Within You Without You”

We were talking about the space between us all
And the people who hide themselves behind a wall of illusion
Never glimpse the truth, then it’s far too late, when they pass away
We were talking about the love we all could share
When we find it, to try our best to hold it there with our love
With our love, we could save the world, if they only knew
Try to realize it’s all within yourself
No one else can make you change
And to see you’re really only very small
And life flows on within you and without youWe were talking about the love that’s gone so cold
And the people who gain the world and lose their soul
They don’t know, they can’t see, are you one of them?

When you’ve seen beyond yourself then you may find
Peace of mind is waiting there
And the time will come when you see we’re all one
And life flows on within you and without you

Be True to Yourself

There is a very long story, from a very long time ago that I have rarely shared.

Charting The Course

Over ten years ago my first-born son left home to go out on his own. He had met someone on the Internet and became friends with her during his early teen years. When he turned 18 he decided he wanted to move away to be with her.

Perhaps a classic story of the prodigal son. Perhaps something that would have ended up on one of those hyper-active sensational TV talk shows [did I say it was a long story?]. It was painful as my wife and I and the rest of our family watched our son take what seemed a drastic 180 degree turn in his life and leave home with someone who we had never realized existed to that point.

There were a thousand things we wanted to say to him. There still are, though I doubt he’d listen. Yet over time and a highly emotional roller coaster of feelings, he has been out of contact with our family for over 10 years.

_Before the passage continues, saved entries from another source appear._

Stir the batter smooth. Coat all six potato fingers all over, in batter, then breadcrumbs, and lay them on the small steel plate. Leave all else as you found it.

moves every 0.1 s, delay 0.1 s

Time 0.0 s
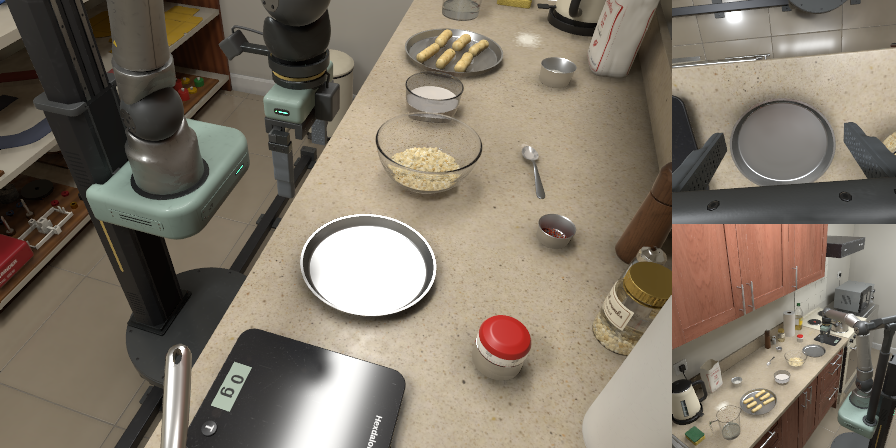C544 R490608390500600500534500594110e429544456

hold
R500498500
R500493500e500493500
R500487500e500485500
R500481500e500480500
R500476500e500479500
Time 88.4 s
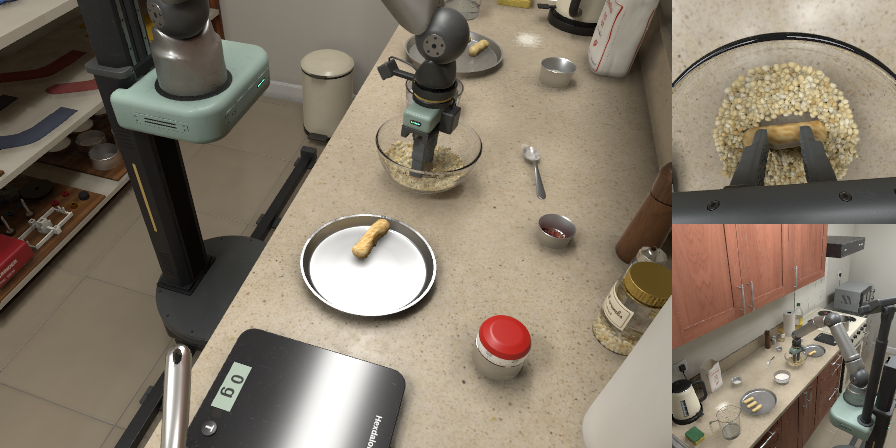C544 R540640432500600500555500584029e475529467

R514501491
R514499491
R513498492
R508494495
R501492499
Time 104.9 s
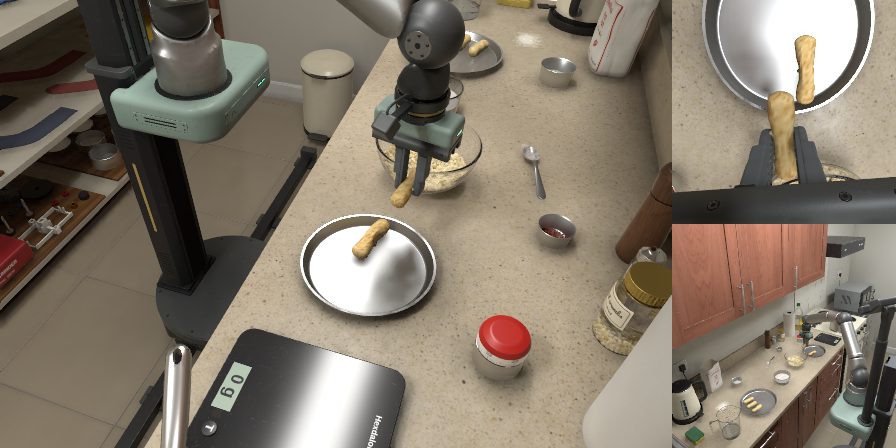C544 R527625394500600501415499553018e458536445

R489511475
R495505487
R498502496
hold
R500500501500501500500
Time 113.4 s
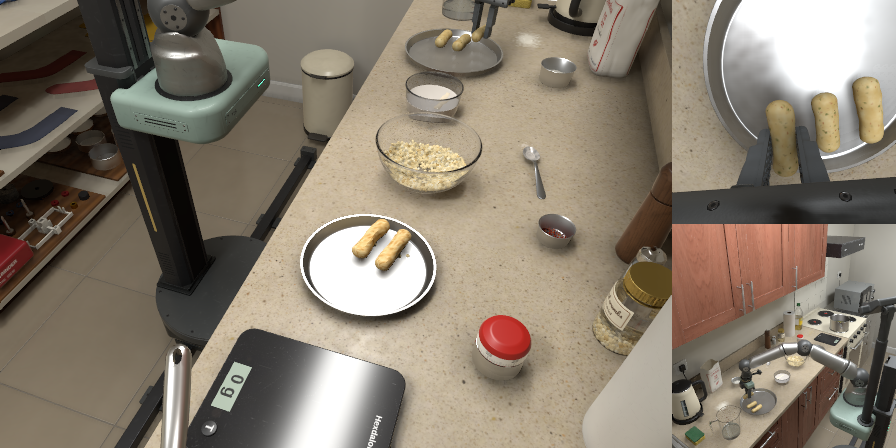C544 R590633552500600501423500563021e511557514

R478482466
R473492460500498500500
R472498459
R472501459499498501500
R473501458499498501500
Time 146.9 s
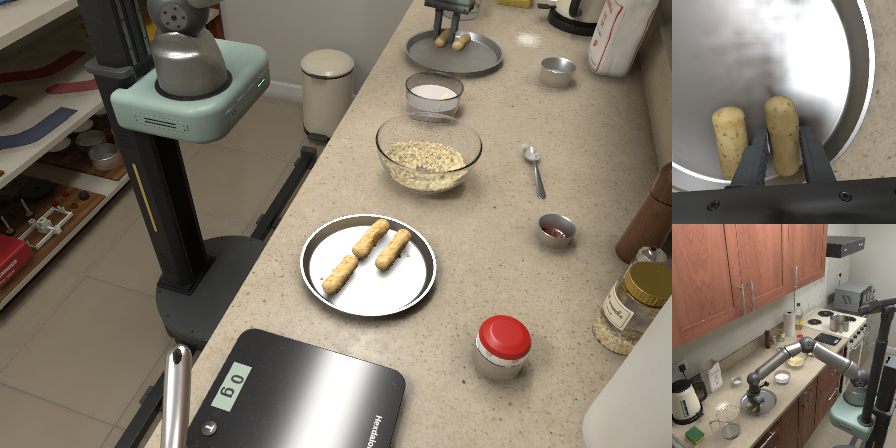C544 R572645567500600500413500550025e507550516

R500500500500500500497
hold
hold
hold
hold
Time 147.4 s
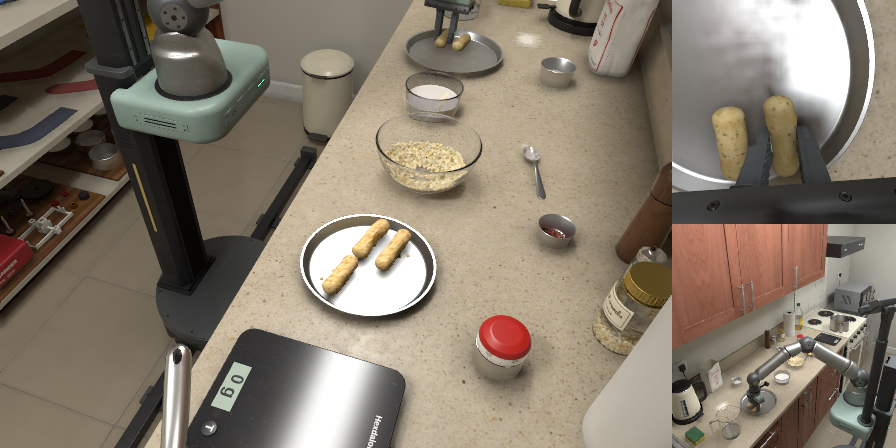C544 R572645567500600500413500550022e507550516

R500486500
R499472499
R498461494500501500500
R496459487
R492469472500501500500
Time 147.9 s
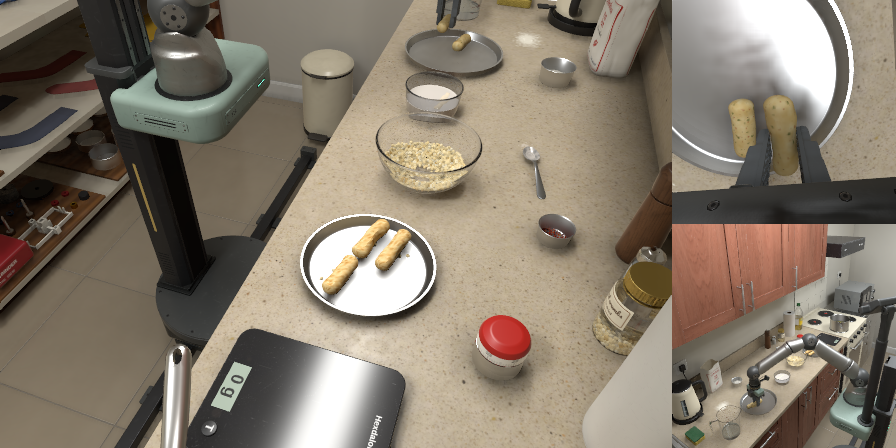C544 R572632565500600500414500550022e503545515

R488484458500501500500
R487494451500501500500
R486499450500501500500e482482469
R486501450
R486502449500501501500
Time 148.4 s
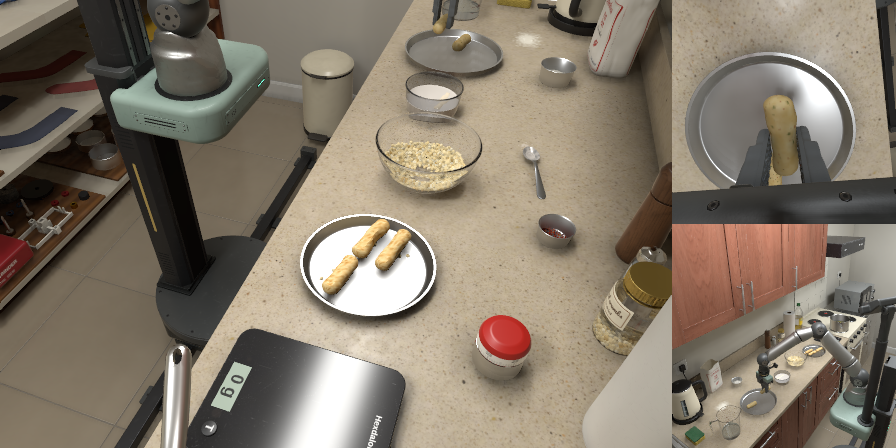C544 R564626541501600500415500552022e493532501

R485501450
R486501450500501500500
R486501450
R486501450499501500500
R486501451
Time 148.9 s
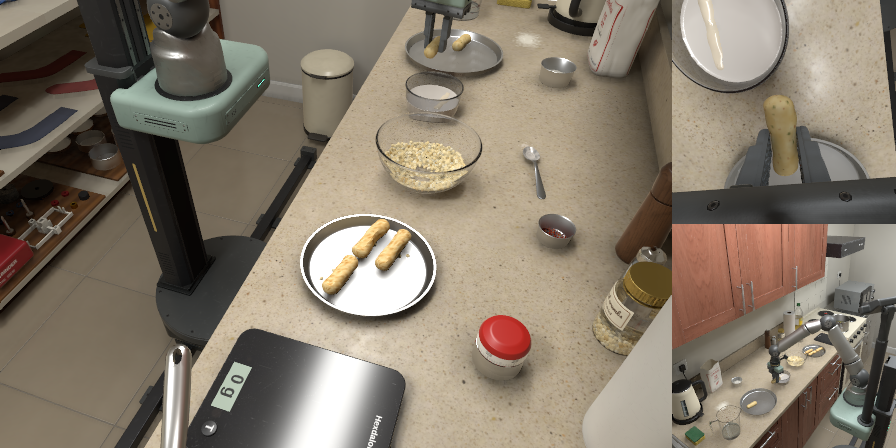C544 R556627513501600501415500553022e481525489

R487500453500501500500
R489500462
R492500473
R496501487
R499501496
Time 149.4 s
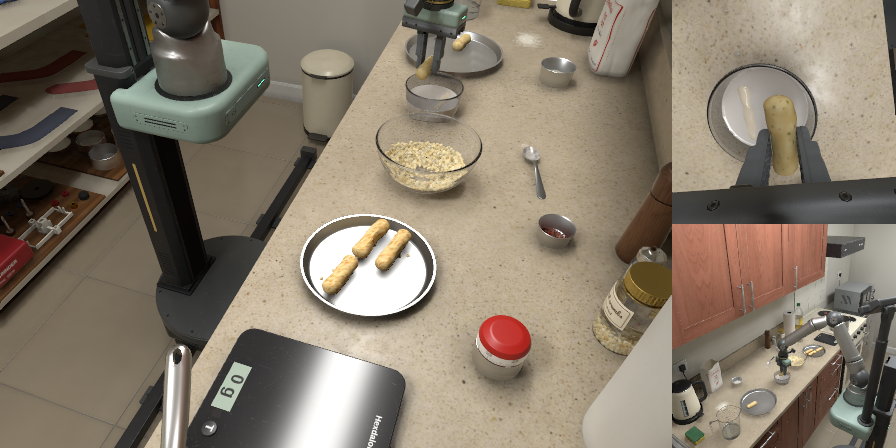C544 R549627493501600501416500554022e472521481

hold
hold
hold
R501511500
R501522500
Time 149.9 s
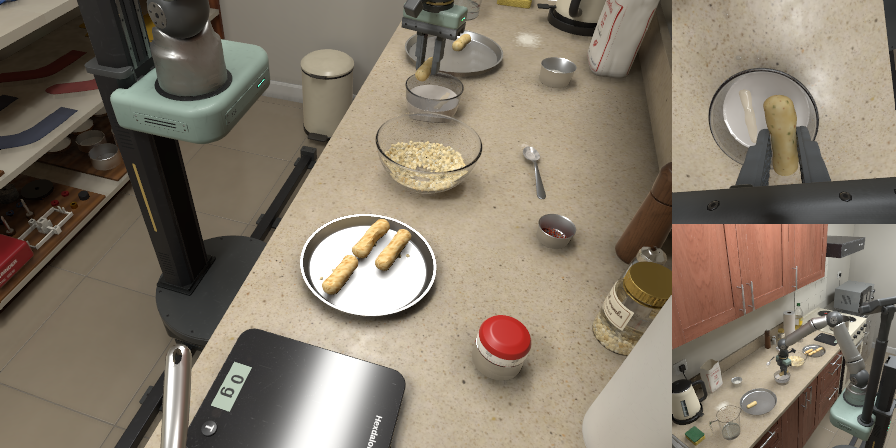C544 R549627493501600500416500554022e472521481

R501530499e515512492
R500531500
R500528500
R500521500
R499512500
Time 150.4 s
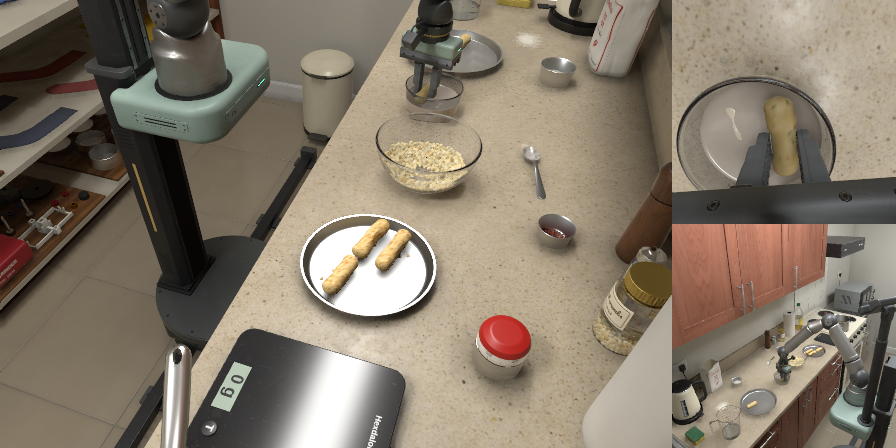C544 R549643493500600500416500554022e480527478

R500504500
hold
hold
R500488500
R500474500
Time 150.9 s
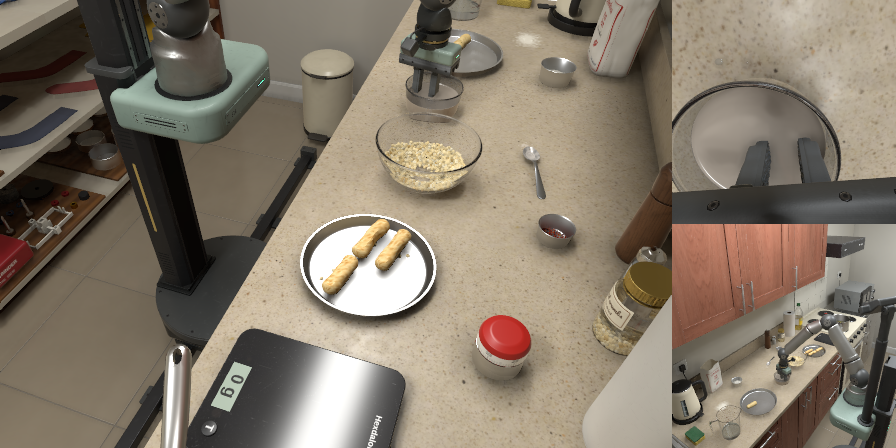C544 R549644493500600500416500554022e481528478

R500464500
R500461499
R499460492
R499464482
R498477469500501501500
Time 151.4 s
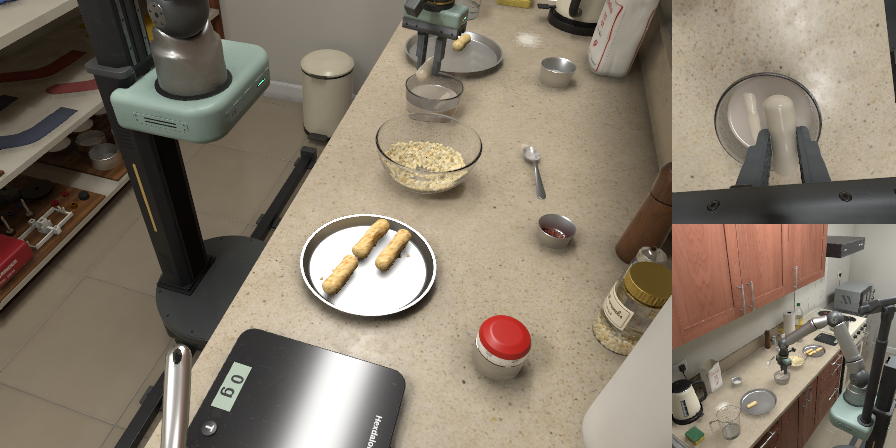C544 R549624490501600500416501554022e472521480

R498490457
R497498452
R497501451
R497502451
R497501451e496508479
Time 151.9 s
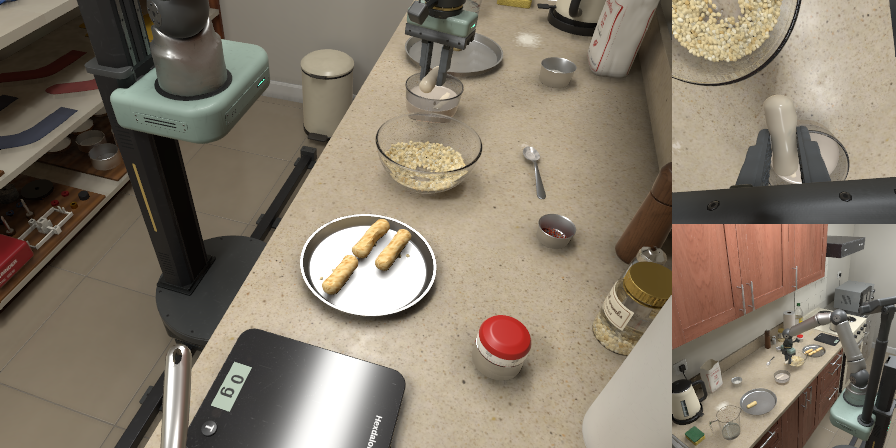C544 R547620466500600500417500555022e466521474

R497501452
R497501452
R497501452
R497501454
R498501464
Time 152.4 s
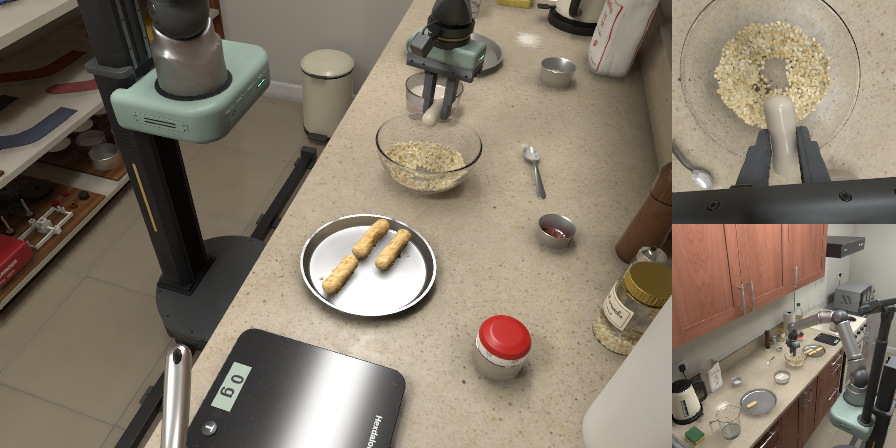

In reality there is only one thing to say to him. It was something that struck me the other day [another long story]. It is something I have to believe that my other three children have learned. Perhaps even because of their oldest brother, perhaps just because we had to live it with them again and again.

Be true to yourself. Don’t lie to yourself, but be honest to what you know in your core are the right things to do and be.

Sure, you will make mistakes, you will find yourself doing and saying things that aren’t really part of the inner center you have come to know. But in the end, be true to who you know you are. Use compassion and forgiveness and the awareness that you are part of the human race and God’s plan for it.  Make peace with what you are. But don’t sell yourself short. You have the potential to be the person you know you could be.   I am not talking about riches, or fame.  But be the “person” that defines your spiritual inner self. God will be your guide.

So to my three wonderful kids, I give them this advice. Don’t deny it. Be true to yourself, to who you are.